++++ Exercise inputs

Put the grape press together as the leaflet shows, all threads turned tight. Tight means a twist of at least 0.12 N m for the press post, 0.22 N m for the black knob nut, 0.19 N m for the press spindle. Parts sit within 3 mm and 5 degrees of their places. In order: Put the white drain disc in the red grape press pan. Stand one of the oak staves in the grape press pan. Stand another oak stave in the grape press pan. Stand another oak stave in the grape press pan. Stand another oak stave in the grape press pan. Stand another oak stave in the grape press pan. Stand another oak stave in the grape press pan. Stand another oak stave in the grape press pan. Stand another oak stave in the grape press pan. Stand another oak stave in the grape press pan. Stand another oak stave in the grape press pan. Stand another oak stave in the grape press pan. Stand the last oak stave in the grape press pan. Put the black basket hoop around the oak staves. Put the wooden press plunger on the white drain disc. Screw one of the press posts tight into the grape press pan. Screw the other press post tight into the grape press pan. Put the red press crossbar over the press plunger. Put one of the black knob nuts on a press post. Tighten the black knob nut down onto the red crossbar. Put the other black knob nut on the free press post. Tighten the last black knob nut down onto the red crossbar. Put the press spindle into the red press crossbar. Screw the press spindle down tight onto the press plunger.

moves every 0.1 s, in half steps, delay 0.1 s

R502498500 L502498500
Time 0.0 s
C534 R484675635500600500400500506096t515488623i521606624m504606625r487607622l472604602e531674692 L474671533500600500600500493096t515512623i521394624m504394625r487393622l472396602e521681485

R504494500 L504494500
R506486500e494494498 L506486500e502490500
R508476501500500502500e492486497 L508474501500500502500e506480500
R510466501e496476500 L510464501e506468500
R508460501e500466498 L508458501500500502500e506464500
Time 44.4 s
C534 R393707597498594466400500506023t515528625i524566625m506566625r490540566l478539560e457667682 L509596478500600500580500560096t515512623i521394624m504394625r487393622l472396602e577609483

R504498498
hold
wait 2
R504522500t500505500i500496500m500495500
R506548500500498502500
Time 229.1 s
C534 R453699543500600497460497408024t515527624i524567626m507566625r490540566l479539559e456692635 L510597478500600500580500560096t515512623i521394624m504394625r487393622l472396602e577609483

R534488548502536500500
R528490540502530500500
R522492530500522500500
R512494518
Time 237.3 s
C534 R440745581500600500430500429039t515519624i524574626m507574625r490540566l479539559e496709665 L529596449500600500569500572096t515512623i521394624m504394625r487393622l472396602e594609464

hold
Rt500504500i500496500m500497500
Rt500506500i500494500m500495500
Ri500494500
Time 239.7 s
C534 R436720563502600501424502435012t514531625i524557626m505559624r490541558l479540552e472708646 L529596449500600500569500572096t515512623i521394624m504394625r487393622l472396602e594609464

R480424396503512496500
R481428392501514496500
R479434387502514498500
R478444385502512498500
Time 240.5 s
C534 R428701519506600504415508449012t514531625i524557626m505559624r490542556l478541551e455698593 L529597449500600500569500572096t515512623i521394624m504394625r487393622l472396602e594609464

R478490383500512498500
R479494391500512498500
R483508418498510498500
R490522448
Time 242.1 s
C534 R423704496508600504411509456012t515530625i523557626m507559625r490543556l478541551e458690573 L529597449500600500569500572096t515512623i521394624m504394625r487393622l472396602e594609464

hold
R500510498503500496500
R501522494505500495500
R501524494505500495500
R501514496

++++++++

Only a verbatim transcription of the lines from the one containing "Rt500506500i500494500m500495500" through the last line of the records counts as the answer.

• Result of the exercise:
Rt500506500i500494500m500495500
Ri500494500
Time 239.7 s
C534 R436720563502600501424502435012t514531625i524557626m505559624r490541558l479540552e472708646 L529596449500600500569500572096t515512623i521394624m504394625r487393622l472396602e594609464

R480424396503512496500
R481428392501514496500
R479434387502514498500
R478444385502512498500
Time 240.5 s
C534 R428701519506600504415508449012t514531625i524557626m505559624r490542556l478541551e455698593 L529597449500600500569500572096t515512623i521394624m504394625r487393622l472396602e594609464

R478490383500512498500
R479494391500512498500
R483508418498510498500
R490522448
Time 242.1 s
C534 R423704496508600504411509456012t515530625i523557626m507559625r490543556l478541551e458690573 L529597449500600500569500572096t515512623i521394624m504394625r487393622l472396602e594609464

hold
R500510498503500496500
R501522494505500495500
R501524494505500495500
R501514496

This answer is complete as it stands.